Everything that was suppressed and rejected is glorified, even if that gets a grotesque configuration. Since Souza was dealing with the interiority of the human psyche and pulling it out and showcasing it, that’s why his art was so distorted and grotesque. When people look at his art, they see their psyche in that distorted mirror and that troubles them. It triggers them and it is an uneasy space.

Janeita said, “There was a social revolution in his work. He is envisioning liberated men and liberated women, a strong man and a strong woman. He has that courage and his art comes from his unconscious. He is not consciously saying that he will make the women all those primordial images and he is giving them shape and form. He is envisioning a society where there is an equal playing field where man and the woman enter into a relationship which will be mutually beneficial and not one of transactions. It is based on friendship and that she was strong in her own right and they would come together.”

FN Souza was an artist who was calling out the shadows, the hypocrisy and the bigotry of our day to day life as well as the institutions of state and religion. He was looking through all of that and his religious paintings are a powerful satire. Putting all this together was an experience, ideas for essays would pop up in her brain which she would write and would be published.

She was also travelling to small art towns in Europe and she would visit Picasso museum, Chagal museum and in her subconscious, the comparative study was still going on. When she wrote the essays she felt free but she still had these raging questions since she was going through a crisis and Souza was giving her answers through the canvasses. She was not looking to decipher anything or looking hard for anything in his personal life. The canvases were her main focus. All the images created a great deal of controversy especially during the British times with their Victorian mentality and how they maligned the Kama Sutra and labeled the devadasis as prostitutes which meant Indians had become ashamed of their own civilisation.

“India has six schools of philosophy which gives you a whole room to play with. You can be with a god or not or you begin your own journey and don’t go to any god. Souza was agnostic and he said he did not believe in any god though he believed in Sankhya philosophy and tantra though born a Catholic. He took bits of all the religions and came up with his own cosmology and that gave him a lot of courage or clarity of what he saw around him. And he commented on that through his paintings and led people through different possibilities,” explains Janeita.

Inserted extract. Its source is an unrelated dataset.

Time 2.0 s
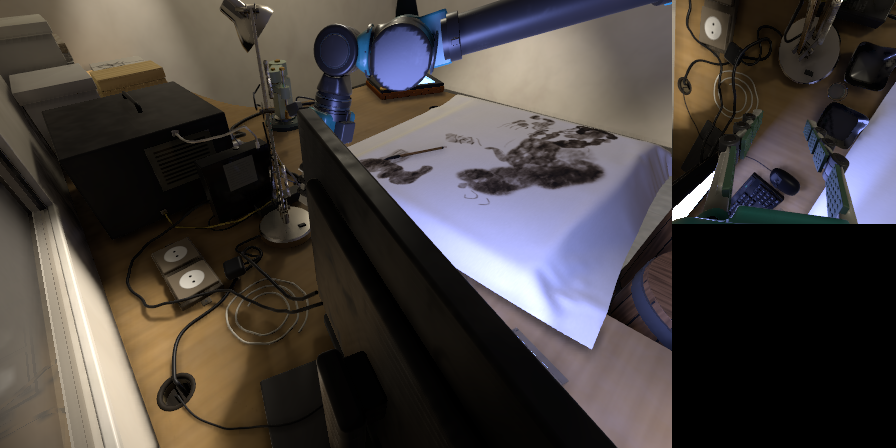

It is important to remember that FN Souza was a post world war artist and thinkers and philosophers were thinking of the things that people do and why it was done. His head series, she said, documented the interiority of his psyche. The shadows highlighted the aggressiveness, ambition or whatever the individual had. He was pulling everything out of consciousness, throwing it away and filling it with amorphous forms.

Souza, towards the end of his life, almost had a maternal instinct for the coming generation. He was a patriarch with a very strong masculine psychology but he also had a very strong feminine core. This made him a very balanced human being and all those intuitions came from his feminine side. All this made him a very interesting individual and this book is a celebration of that complex man.